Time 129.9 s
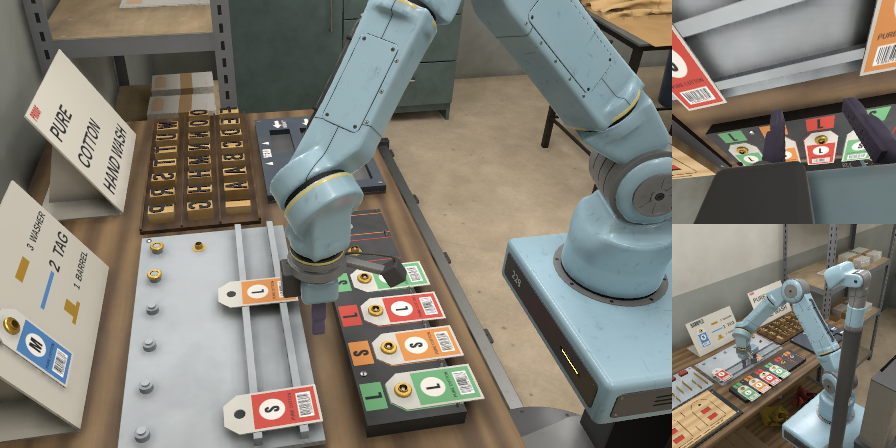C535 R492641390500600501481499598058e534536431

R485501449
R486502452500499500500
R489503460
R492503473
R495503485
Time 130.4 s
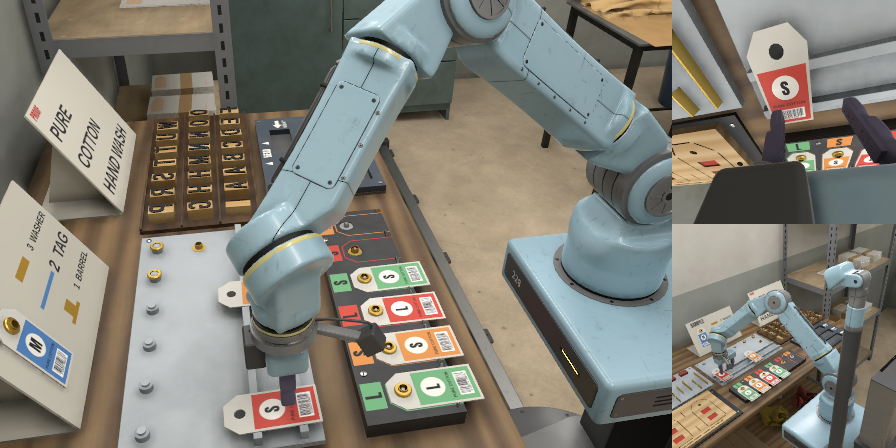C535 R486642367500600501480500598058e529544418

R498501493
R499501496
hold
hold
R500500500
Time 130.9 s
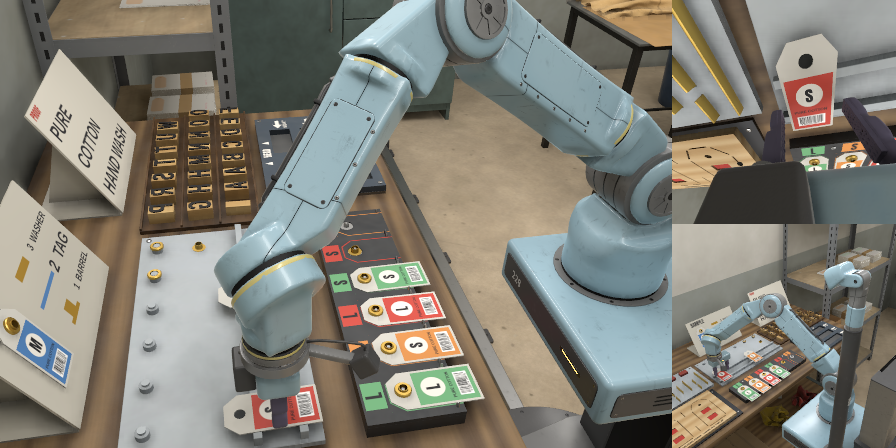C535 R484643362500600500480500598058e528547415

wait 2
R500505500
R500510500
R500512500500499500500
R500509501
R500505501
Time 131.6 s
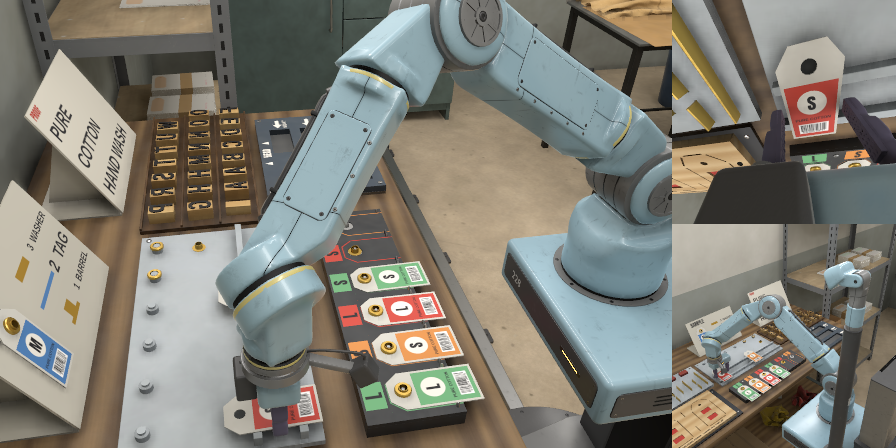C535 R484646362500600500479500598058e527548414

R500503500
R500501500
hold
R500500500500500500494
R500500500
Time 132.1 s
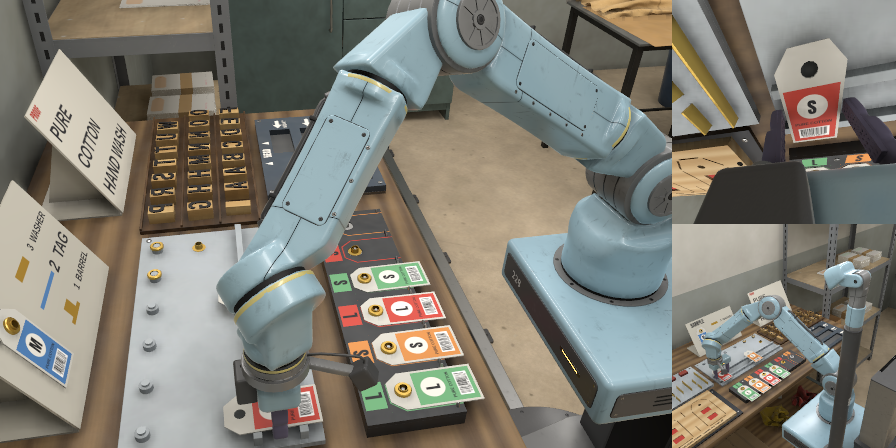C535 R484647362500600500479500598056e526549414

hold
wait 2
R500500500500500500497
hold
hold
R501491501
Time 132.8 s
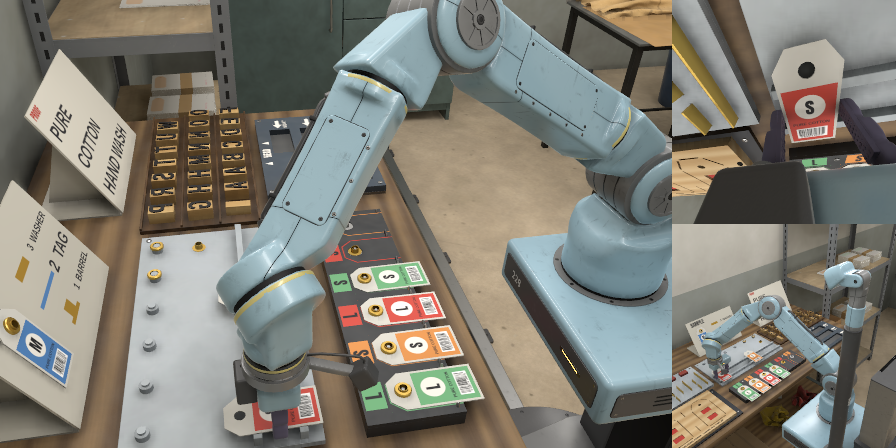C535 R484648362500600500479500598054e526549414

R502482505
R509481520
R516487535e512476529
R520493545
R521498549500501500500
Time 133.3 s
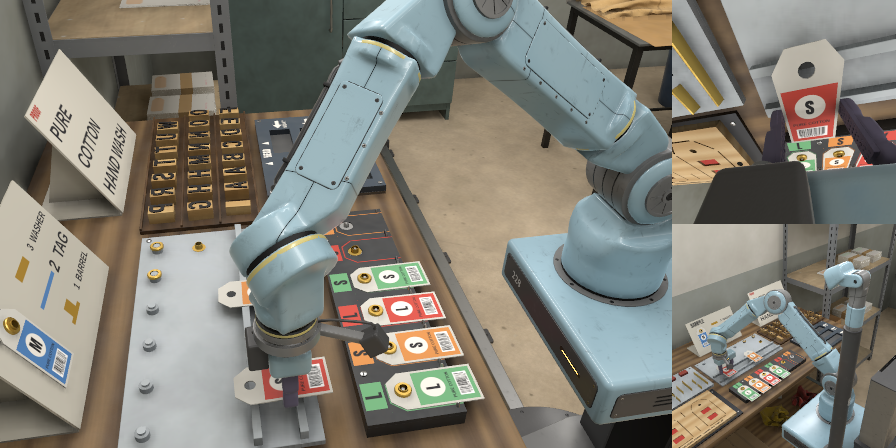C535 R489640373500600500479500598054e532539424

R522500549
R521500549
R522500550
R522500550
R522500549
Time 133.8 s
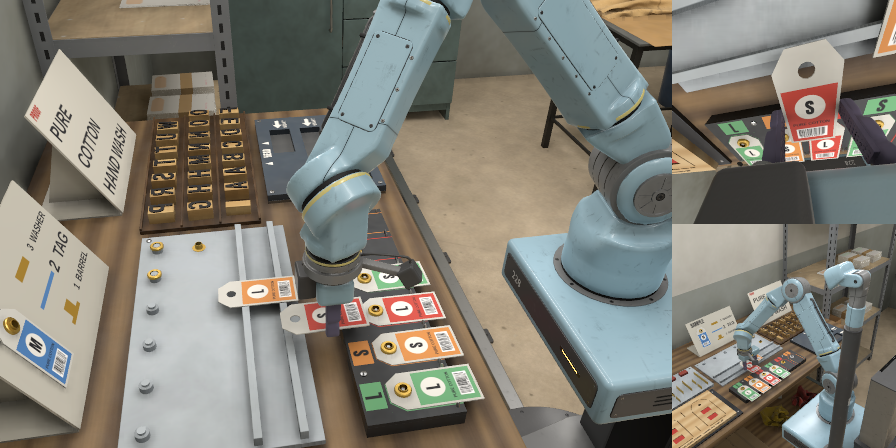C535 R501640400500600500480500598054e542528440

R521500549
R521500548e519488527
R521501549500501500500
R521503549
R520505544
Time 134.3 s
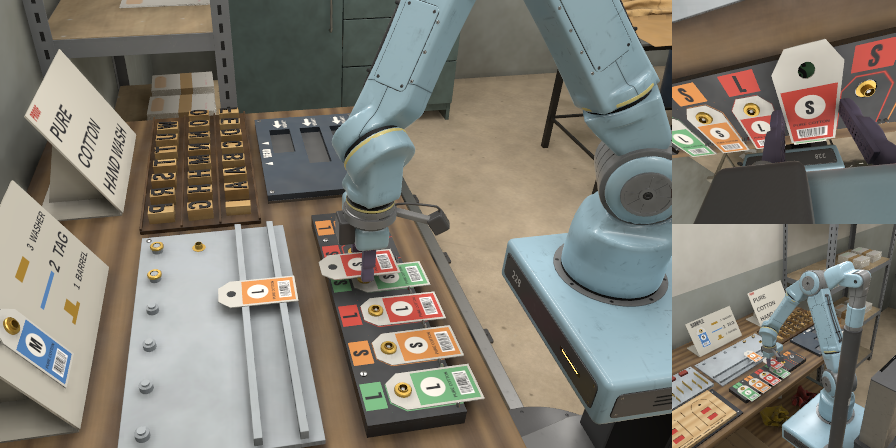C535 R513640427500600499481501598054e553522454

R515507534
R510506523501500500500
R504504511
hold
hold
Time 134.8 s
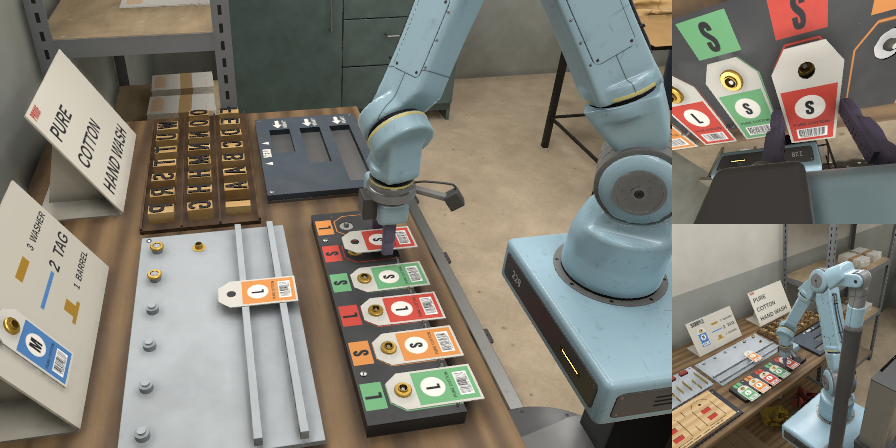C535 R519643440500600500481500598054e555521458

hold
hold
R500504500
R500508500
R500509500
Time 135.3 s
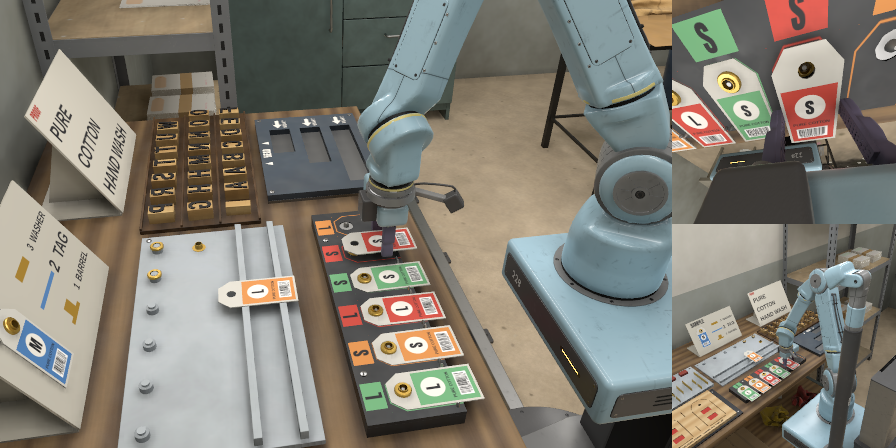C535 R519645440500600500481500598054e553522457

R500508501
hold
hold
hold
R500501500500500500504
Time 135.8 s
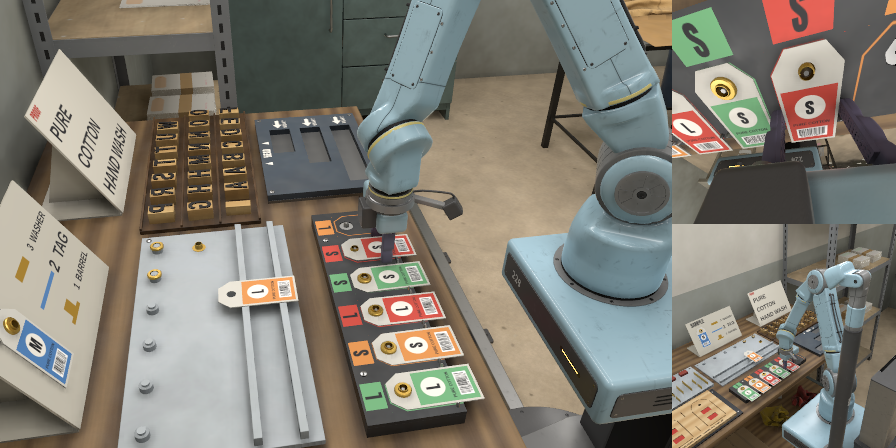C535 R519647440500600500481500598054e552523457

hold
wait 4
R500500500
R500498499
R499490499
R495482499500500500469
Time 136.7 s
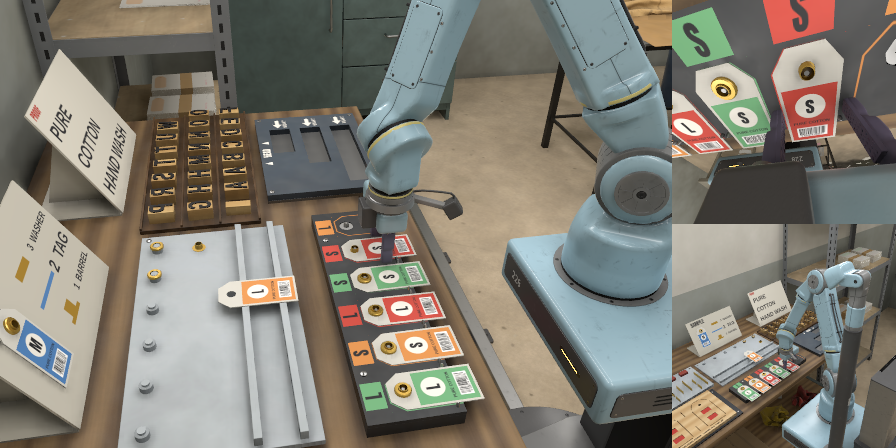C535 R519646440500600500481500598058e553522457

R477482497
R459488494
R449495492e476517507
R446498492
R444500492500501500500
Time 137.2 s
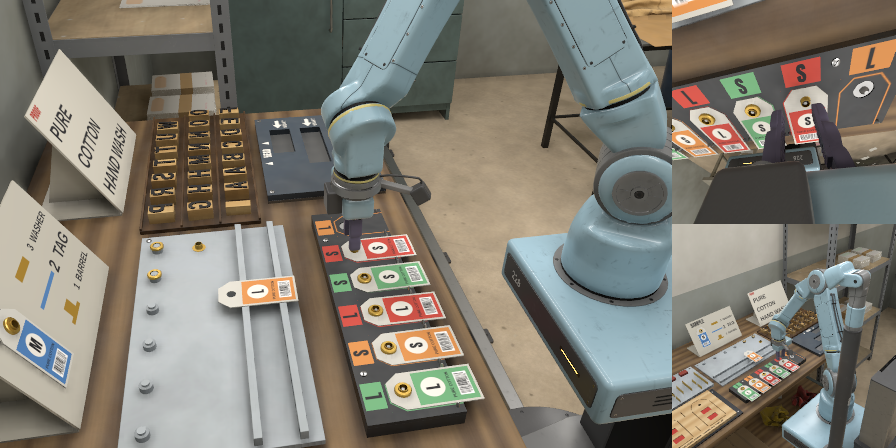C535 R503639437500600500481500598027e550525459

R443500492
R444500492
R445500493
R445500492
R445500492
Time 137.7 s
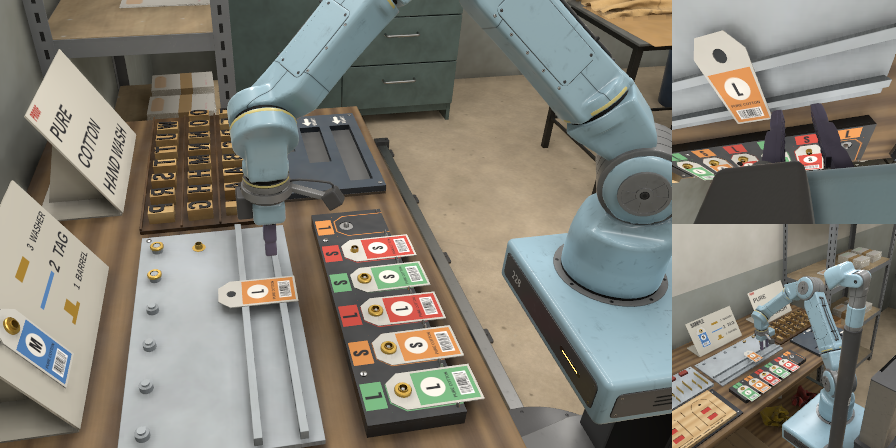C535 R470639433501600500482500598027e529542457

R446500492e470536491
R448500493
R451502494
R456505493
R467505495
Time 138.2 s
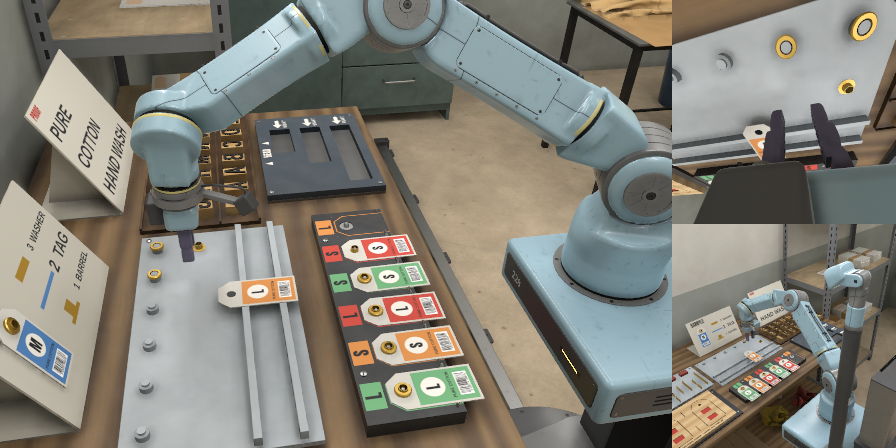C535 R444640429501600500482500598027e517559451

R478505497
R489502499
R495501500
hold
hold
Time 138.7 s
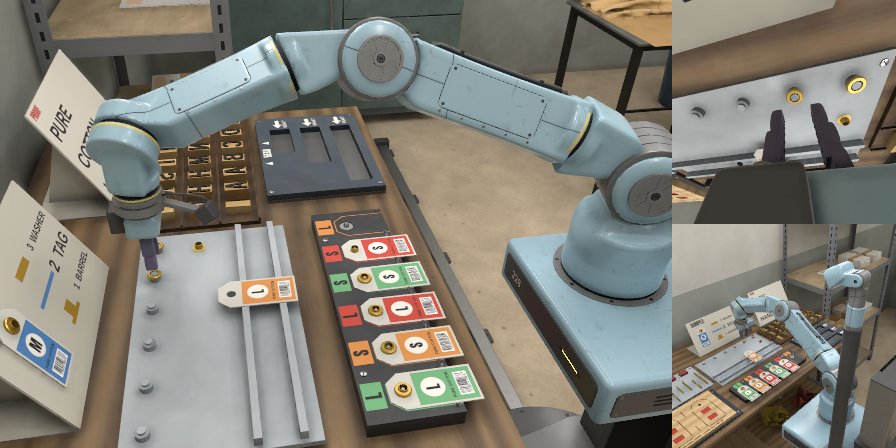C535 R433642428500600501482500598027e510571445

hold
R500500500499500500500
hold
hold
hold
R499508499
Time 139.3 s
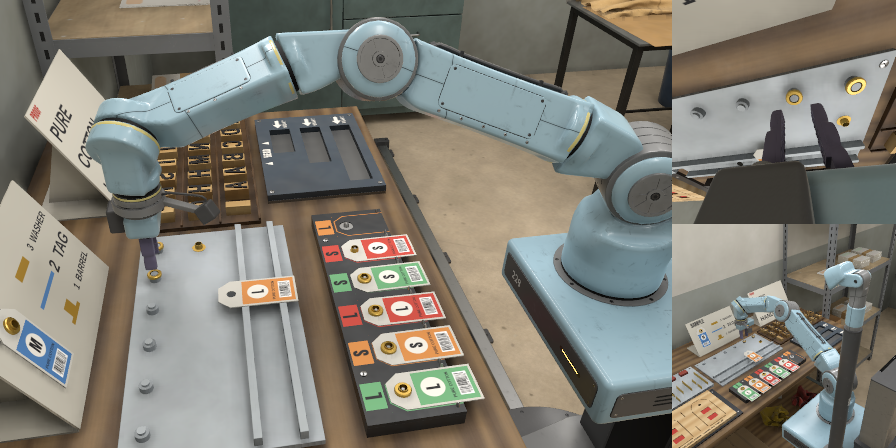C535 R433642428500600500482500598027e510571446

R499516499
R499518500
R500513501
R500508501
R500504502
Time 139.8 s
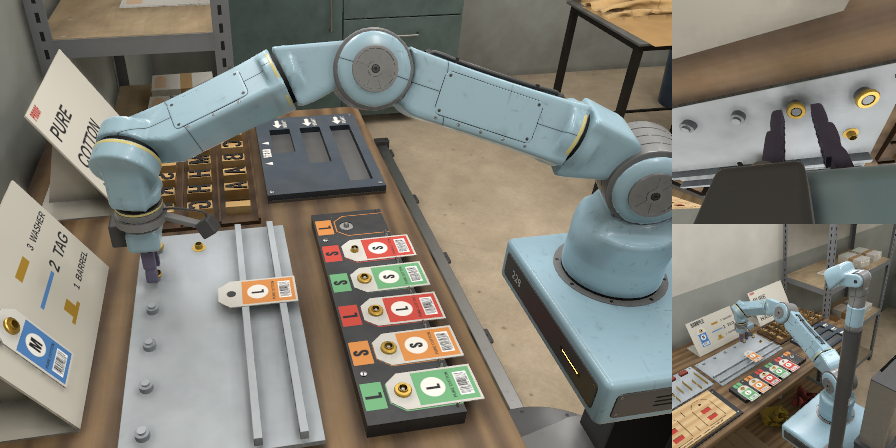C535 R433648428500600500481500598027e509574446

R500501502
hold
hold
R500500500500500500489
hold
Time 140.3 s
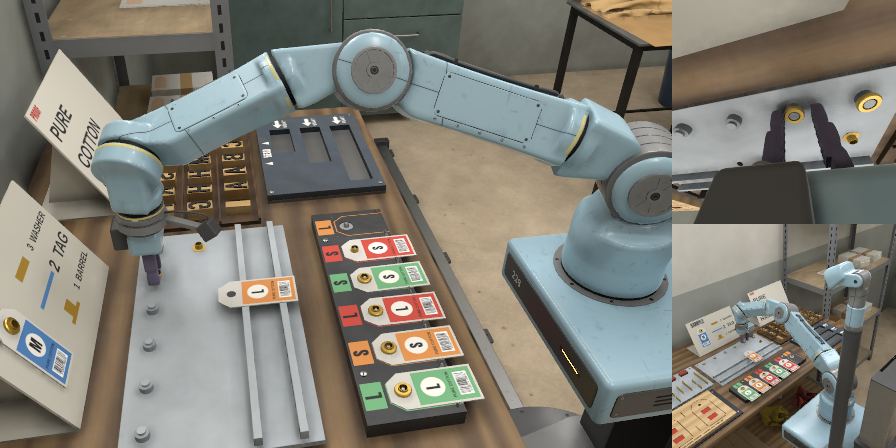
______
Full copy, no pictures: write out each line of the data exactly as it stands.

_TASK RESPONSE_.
Time 129.9 s
C535 R492641390500600501481499598058e534536431

R485501449
R486502452500499500500
R489503460
R492503473
R495503485
Time 130.4 s
C535 R486642367500600501480500598058e529544418

R498501493
R499501496
hold
hold
R500500500
Time 130.9 s
C535 R484643362500600500480500598058e528547415

wait 2
R500505500
R500510500
R500512500500499500500
R500509501
R500505501
Time 131.6 s
C535 R484646362500600500479500598058e527548414

R500503500
R500501500
hold
R500500500500500500494
R500500500
Time 132.1 s
C535 R484647362500600500479500598056e526549414

hold
wait 2
R500500500500500500497
hold
hold
R501491501
Time 132.8 s
C535 R484648362500600500479500598054e526549414

R502482505
R509481520
R516487535e512476529
R520493545
R521498549500501500500
Time 133.3 s
C535 R489640373500600500479500598054e532539424

R522500549
R521500549
R522500550
R522500550
R522500549
Time 133.8 s
C535 R501640400500600500480500598054e542528440

R521500549
R521500548e519488527
R521501549500501500500
R521503549
R520505544
Time 134.3 s
C535 R513640427500600499481501598054e553522454

R515507534
R510506523501500500500
R504504511
hold
hold
Time 134.8 s
C535 R519643440500600500481500598054e555521458

hold
hold
R500504500
R500508500
R500509500
Time 135.3 s
C535 R519645440500600500481500598054e553522457

R500508501
hold
hold
hold
R500501500500500500504
Time 135.8 s
C535 R519647440500600500481500598054e552523457

hold
wait 4
R500500500
R500498499
R499490499
R495482499500500500469
Time 136.7 s
C535 R519646440500600500481500598058e553522457

R477482497
R459488494
R449495492e476517507
R446498492
R444500492500501500500
Time 137.2 s
C535 R503639437500600500481500598027e550525459

R443500492
R444500492
R445500493
R445500492
R445500492
Time 137.7 s
C535 R470639433501600500482500598027e529542457

R446500492e470536491
R448500493
R451502494
R456505493
R467505495
Time 138.2 s
C535 R444640429501600500482500598027e517559451

R478505497
R489502499
R495501500
hold
hold
Time 138.7 s
C535 R433642428500600501482500598027e510571445

hold
R500500500499500500500
hold
hold
hold
R499508499
Time 139.3 s
C535 R433642428500600500482500598027e510571446

R499516499
R499518500
R500513501
R500508501
R500504502
Time 139.8 s
C535 R433648428500600500481500598027e509574446

R500501502
hold
hold
R500500500500500500489
hold
Time 140.3 s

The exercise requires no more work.